I don't think, except in very rare cases, that you ever need to explain what you were trying to do. You need to find out what you DID do.
Yes, this. Nodding madly with Deb. Robin explained it all much better than I did.
Not only that, they're all Regency writers. Cool, eh?
Oh, very cool. Should be a good group.
My last group was LAME.
And not in a Biblical sense...that was the one before.
They always thought my stuff was nasty, too(and that was pre-Buffista. I think I could kill them now.)
Drabble:
Half a lemon, slightly shriveled, with patches of green and white starting to fuzz one side, lurks on one side of the refrigerator next to two-and-a-half beers and a Mountain Dew. Three boxes of leftover Chinese takeout slowly leak drops of sauce onto the dented top of a pizza box on the shelf below, spotting it brown and red. A wedge of cheese, loosely wrapped in plastic, weighs down a paper plate on top of an old bowl of chili.
An open box of baking soda sits forlornly in the back corner, inadequate to the task.
The Book, Pg. 14,969,478
James, Harriet (cont.)
10:31am 21-May-1944
She: turned the corner by the bookstore::walked down Reed to the train station::stopped at the intersection and waited for the bus.
10:42am 21-May-1944
At the: coffee shop she met her current fling::train station got on the #12::corner, the buss’s brakes failed.
10:50am 21-May-1944
Her: lover pulled out a gun::brother met her at the station.
10:58am 21-May-1944
She: sprawled on the sidewalk, bleeding::screamed as the grill of the truck headed straight toward them.
11:05am 21-May-1944
The body was prepared for viewing at the county morgue.
Impassively, he closed the book on that particular destiny listed therein.

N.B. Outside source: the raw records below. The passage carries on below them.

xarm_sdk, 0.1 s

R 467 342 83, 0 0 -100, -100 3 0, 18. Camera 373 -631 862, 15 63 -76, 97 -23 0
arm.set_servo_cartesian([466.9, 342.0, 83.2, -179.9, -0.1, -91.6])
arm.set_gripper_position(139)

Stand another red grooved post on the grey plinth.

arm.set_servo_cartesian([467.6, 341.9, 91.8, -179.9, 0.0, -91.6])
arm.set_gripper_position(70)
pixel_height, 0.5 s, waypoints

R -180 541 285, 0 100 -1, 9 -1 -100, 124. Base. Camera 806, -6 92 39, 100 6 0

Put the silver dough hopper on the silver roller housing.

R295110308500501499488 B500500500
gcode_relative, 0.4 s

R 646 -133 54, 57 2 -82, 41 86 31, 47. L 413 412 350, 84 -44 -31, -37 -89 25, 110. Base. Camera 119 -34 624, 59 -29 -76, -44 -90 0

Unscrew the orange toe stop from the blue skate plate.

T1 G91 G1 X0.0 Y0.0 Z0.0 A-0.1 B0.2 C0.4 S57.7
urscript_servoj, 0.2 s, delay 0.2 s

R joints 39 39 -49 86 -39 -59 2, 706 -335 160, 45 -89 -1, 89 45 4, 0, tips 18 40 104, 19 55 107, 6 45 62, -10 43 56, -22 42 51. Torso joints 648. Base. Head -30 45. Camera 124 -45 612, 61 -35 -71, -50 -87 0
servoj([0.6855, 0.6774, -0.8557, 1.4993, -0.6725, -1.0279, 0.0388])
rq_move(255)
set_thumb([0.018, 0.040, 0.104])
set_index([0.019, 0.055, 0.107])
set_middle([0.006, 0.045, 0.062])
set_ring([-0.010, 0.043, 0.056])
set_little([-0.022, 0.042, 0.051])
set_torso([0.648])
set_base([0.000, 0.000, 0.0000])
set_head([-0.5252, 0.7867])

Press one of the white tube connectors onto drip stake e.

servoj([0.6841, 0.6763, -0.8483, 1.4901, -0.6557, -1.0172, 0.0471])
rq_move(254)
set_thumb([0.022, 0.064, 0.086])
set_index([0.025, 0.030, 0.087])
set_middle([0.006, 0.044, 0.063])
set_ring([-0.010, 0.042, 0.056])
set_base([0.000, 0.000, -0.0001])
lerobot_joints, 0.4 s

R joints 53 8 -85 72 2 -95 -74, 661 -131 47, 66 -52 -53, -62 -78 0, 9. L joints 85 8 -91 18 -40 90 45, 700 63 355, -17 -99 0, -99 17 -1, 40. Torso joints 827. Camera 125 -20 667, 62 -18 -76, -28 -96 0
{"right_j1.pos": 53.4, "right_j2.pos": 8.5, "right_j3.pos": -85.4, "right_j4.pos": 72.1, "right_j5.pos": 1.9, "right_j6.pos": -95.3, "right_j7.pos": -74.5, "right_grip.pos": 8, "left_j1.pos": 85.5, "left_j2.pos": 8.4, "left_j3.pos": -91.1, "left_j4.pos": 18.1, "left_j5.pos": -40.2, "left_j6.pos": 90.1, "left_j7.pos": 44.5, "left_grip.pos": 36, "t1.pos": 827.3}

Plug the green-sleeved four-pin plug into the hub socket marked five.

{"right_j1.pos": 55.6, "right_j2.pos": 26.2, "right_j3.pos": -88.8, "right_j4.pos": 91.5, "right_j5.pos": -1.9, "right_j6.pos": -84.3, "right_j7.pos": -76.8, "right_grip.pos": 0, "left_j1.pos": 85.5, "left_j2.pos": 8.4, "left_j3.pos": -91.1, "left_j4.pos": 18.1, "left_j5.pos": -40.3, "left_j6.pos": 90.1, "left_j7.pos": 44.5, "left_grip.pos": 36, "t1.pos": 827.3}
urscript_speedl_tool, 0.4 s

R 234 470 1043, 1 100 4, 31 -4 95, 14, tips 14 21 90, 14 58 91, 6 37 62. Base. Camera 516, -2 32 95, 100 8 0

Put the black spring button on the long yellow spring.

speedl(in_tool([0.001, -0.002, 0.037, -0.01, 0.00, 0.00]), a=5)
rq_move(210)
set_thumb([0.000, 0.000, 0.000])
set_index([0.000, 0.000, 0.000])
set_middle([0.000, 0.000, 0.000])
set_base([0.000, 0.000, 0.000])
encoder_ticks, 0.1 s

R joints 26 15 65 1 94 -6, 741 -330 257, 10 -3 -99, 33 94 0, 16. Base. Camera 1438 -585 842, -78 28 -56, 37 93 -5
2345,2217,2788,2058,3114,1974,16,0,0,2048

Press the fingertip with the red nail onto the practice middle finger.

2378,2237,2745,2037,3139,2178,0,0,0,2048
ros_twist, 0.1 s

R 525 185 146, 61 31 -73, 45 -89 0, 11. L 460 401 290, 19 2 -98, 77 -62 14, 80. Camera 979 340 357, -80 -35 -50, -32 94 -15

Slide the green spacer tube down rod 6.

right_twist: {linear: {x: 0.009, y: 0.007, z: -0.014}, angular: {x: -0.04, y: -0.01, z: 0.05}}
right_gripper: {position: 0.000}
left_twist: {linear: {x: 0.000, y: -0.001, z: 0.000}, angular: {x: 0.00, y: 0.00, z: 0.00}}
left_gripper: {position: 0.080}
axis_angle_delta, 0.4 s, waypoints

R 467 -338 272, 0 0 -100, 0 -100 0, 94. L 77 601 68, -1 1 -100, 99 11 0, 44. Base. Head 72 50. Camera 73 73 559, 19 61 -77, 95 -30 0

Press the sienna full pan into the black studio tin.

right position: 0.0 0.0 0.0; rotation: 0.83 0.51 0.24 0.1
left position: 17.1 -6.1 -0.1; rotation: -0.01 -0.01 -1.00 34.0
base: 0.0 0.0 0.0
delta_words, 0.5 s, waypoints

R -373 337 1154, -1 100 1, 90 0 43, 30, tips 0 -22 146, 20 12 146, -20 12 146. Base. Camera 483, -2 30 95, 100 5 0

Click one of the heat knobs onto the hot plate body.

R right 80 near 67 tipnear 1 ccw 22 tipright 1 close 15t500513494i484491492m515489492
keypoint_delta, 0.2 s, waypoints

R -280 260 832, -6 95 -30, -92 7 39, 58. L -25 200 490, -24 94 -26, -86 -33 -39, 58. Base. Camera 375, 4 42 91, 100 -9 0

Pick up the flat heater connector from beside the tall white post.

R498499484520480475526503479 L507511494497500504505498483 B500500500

edit: made it fit the 100 words. Hah.
Tricky.
How about some extra formatting to help demarcate the threads?
etd irrelevant comment
What kind of formatting are you thinking of? What is unclear?
I made some changes. Is it more understandable now?
Maybe it's just me, but the slashes read like alternate word pairs instead of thread separators. How about:
She:
turned the corner by the bookstore.
walked down Reed to the train station.
stopped at the intersection and waited for the bus.
No, that looks like sequential actions instead of alternate paths. Maybe a font distinction too?
edited to play with fonts
I tried alternating regular with italic phrases. Does that set it off enough?
Maybe replace the slashes with something that isn't a punctuation mark that could logically go there -- something like :: or something.
Once I figured out what was going on, reading it made me shiver.
Think I'm going to go with alternating fonts and :: separators. I want everything on one line to give the effect of destinies flickering in and out of possibility. Things are fairly amorphous and not set in stone. It
should
look fairly confusing, because any one or a combination of destinies are happening at the same time. It's not necessarily a choice of one of three or one of two, it's all of them intertwined. Hard to do in print.